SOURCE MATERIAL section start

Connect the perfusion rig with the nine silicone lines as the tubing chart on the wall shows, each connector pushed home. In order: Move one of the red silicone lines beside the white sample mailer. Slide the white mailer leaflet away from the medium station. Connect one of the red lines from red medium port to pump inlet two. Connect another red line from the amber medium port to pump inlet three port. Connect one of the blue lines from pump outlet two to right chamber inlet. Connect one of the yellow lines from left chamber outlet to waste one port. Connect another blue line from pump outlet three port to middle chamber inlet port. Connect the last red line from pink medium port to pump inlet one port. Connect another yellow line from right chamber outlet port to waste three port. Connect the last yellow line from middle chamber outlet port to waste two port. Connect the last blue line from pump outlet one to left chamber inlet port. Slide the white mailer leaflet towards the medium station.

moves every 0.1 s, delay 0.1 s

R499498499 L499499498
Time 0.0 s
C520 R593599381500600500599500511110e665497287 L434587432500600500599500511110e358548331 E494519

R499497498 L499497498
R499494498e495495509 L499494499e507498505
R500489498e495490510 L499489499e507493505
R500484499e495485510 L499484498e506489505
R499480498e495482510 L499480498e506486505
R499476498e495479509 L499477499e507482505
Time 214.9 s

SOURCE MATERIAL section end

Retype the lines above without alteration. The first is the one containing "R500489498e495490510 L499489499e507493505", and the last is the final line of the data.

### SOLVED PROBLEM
R500489498e495490510 L499489499e507493505
R500484499e495485510 L499484498e506489505
R499480498e495482510 L499480498e506486505
R499476498e495479509 L499477499e507482505
Time 214.9 s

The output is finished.